Before the trip, I understood the meaning of Ramadan from an intellectual point of view. Ramadan is the holy month, which marks the period the Qur’an was revealed to the Prophet Muhammad. Muhammad is Allah’s last Messenger who, through the revelation of the Qur’an, embodies the final completion of Allah’s message to humankind beginning with the prophets mentioned in the Judaic and Christian traditions.
What I did not know beforehand was the extra rationale for fasting during Ramadan to mark this event. Fasting, the conscious denial of food and drink, allows us from choice to experience for a short time the pangs of hunger and thirst which countless others have neither chance nor choice to escape from. This daily fasting increases our awareness both of the suffering of others AND our appreciation, which we so easily tend to forget, of being able to eat and drink whenever we choose. The daily fast is a communal activity within the ummah without distinction of one’s economic, educational, social or political background. We are all one on an equal footing, unaware and uncaring of hierarchical positions, just the same as with daily prayers where everyone, rich and poor, line up together to worship Allah.

During Ramadan I did not eat or drink from sunrise to sunset. Actually, the fast began an hour or so before the sun rises. I would have Sahur, the meal that opens the fast, before 04:00 and end the fast with the Iftar meal depending on the time the sun set on that day. While in Turkey, depending on where I was, that could be 20:34 in Istanbul and 20:24 the further east we went (in Hong Kong, the sun set earlier, shortly before 19:00), giving me an average fasting day of 16 hours.

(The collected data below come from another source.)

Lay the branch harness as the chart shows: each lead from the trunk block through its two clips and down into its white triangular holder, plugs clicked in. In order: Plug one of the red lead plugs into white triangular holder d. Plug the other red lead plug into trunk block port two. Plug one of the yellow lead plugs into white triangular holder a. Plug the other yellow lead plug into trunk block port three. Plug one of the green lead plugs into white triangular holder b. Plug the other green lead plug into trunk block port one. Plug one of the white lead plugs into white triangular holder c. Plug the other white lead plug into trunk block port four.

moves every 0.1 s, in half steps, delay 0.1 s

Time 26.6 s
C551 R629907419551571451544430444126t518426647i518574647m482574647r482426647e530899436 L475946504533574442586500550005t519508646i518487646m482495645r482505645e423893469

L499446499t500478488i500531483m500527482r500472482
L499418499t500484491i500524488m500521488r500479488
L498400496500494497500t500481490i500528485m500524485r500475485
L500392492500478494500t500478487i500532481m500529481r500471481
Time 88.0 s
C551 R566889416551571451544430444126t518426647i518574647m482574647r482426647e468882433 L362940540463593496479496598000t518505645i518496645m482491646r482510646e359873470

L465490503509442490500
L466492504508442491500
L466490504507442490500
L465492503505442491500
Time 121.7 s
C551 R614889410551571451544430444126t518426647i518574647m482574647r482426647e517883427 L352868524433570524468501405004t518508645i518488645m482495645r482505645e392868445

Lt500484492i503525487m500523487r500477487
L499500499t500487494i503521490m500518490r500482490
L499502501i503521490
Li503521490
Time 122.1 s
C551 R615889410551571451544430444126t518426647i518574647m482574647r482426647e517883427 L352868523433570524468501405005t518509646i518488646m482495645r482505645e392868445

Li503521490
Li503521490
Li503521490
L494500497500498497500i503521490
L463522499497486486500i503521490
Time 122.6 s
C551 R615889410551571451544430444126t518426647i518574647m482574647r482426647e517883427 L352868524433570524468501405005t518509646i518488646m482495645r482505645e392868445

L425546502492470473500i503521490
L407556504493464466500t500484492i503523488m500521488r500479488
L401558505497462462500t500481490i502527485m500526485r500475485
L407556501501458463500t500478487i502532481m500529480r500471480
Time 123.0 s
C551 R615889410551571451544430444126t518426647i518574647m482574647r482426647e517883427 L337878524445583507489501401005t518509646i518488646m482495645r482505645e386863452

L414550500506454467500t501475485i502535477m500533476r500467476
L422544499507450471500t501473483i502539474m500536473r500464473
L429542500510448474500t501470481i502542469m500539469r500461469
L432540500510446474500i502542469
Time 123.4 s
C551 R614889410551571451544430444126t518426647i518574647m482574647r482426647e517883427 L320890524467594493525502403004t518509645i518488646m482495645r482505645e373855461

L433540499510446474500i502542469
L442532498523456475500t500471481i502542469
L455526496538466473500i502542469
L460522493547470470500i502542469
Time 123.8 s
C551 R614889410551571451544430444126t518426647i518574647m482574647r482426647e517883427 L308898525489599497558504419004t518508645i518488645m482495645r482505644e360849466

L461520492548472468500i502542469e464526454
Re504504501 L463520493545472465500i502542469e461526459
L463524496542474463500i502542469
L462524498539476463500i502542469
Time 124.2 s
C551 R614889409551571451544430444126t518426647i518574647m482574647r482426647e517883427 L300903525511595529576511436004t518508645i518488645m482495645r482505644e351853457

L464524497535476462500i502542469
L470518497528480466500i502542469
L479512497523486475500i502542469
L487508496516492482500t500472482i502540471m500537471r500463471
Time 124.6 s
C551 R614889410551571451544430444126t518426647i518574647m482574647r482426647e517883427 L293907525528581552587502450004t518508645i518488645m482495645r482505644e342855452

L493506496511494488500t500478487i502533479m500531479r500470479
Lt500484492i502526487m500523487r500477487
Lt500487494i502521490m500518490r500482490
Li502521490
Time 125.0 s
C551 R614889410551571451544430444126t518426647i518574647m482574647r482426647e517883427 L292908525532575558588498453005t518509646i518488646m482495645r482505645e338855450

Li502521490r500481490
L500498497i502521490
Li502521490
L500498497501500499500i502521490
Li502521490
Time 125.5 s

The first day was the most difficult for me. As a Buddhist I will fast on special days and when I was a Theravada monk I had no food after the mid-day meal (but I could drink!), so going for a long period without food is not difficult for me. The challenge came with the prohibition on drinking during the period of the daily fast, especially in the hot weather in Turkey. My throat quickly became parched, dry and difficult to swallow. I would frequently lick my lips in an endeavor to simulate the sensation of drinking. My fellow group mates would tease me, tempting me with delicious food and cool drinks but I persevered.

It is hard to describe the sensations that I felt at the first Iftar meal. I broke the fast by drinking water and eating dates. The shock of the cool water coursing down my throat enhanced my awareness and appreciation of the simple act of drinking water. Also, I became vividly aware of how others, less fortunate than I, suffer from loss of liquids and food. This was also a vivid act of instant awareness and mindfulness; experienced each night when I broke the fast.

I quickly fell into a daily routine of waking at 03:00 for Sahur, read some selections from the Qur’an and went back to sleep at 04:00. My Sahur was very simple: fruit, cookies, water and a yogurt drink. On a few occasions when I had Sahur with local Muslims, my fare was a bit richer. At the daily Iftar, I remembered not to gorge myself, or the reason for fasting would be negated. I ate just enough to feel comfortable, to keep my belly one third full.

We experienced Iftar in family settings and on a couple of occasions in larger communal surroundings such as having Iftar with staff and families of a school. I would just like to add here, that upon my return to Hong Kong, I went to Kowloon Mosque for Iftar with my student Ali. The dining area was packed (men and women eating in separate areas). The Imam led with prayers before we ate. This Iftar was the simplest I have had but, in its special way, one of the most meaningful. The food was simple: halim (type of soup), samosa, and juice. Following the meal, some people went upstairs for evening prayers while others remained in the dining area. They moved the chairs so they could stand in rows and pray. The sincerity of their devotion was most palpable and moving.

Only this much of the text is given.